Advantages and disadvantages of robotic and nonrobotic minimally invasive direct coronary artery bypass (MIDCAB)

Nonrobotic MIDCAB Robotic MIDCAB
Involves a 5-6 cm thoracotomy Involves a 3-4 cm thoracotomy or ports only—Cosmesis may be better
Rib spreading, especially during ITA harvest—Pain may be more Minimal; no rib spreading
LITA harvest: Distal segment may be more difficult to take down LITA harvest: Better visualization of the entire length of the LITA
View of the LAD: Adequate, if pericardium opened up to apex View of the LAD: Limited, if using robot-assisted MIDCAB
LITA-LAD anastomosis:
  • Most commonly performed at the level of the incision

  • No facilitatory gadgets required

LITA-LAD anastomosis:
  • Most commonly performed at the level of the incision if guided by the camera

  • Facilitated by U-clips or distal anastomotic connectors, technically challenging in TE-CABG when hand-sewn.

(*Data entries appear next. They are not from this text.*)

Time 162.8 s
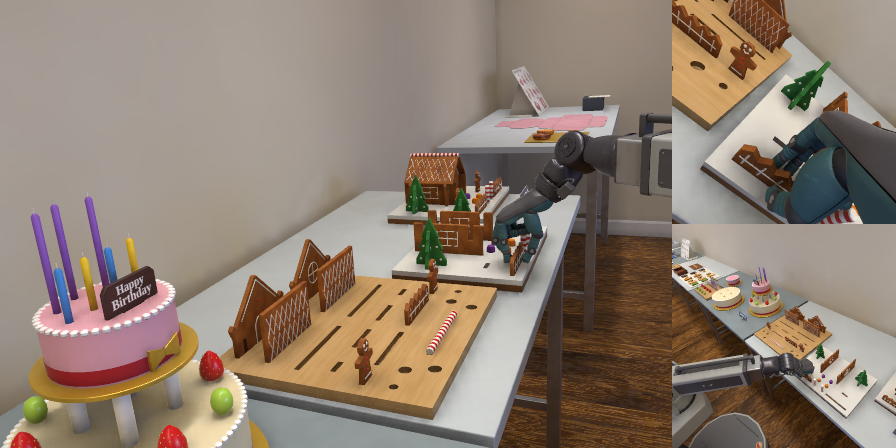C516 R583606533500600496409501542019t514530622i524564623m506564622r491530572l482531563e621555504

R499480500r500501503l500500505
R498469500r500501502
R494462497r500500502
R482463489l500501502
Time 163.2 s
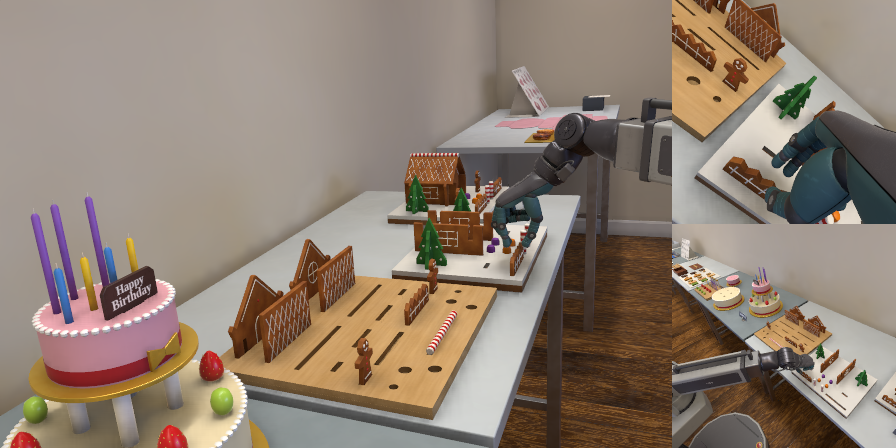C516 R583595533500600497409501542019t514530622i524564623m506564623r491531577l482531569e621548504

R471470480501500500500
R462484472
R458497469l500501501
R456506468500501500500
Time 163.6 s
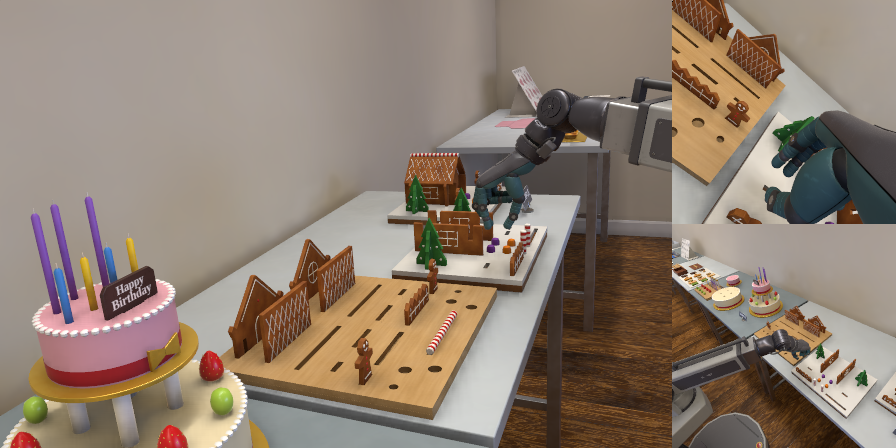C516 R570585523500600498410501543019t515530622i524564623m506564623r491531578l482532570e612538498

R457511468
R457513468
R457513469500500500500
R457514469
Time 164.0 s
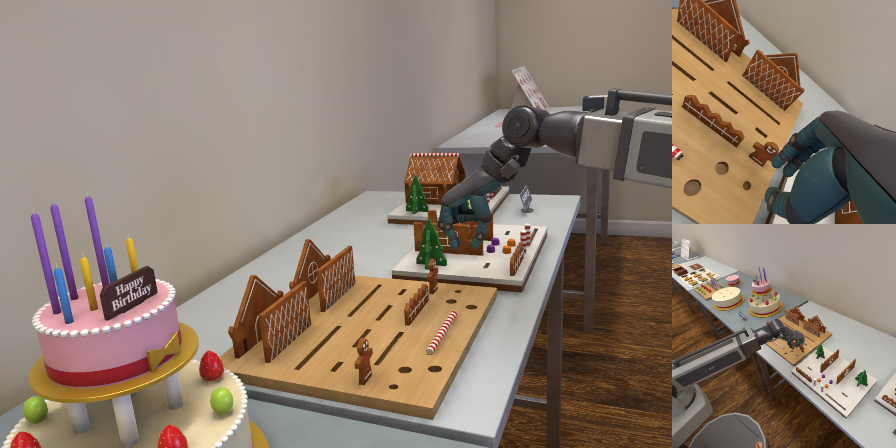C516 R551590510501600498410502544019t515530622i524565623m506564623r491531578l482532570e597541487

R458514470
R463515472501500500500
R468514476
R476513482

Learning curve: Not as steep Learning curve: Steep
Costs: Similar to conventional surgery Costs: Higher due to disposables and initial cost of the robot itself
Additional aspects:
  • Very quick and efficient

  • Entirely dependent on the sewing skill of the surgeon

  • Can be discomforting for the surgeon

  • Difficult to teach due to restricted vision

Additional aspects:
  • Time consuming

  • Filtration of tremors

  • Comfortable for the surgeon

  • Better teaching capabilities due to visualization on a console

ITA, Internal thoracic artery; LITA, left internal thoracic artery; LAD, left anterior descending; TE-CABG, totally endoscopic coronary artery bypass grafting.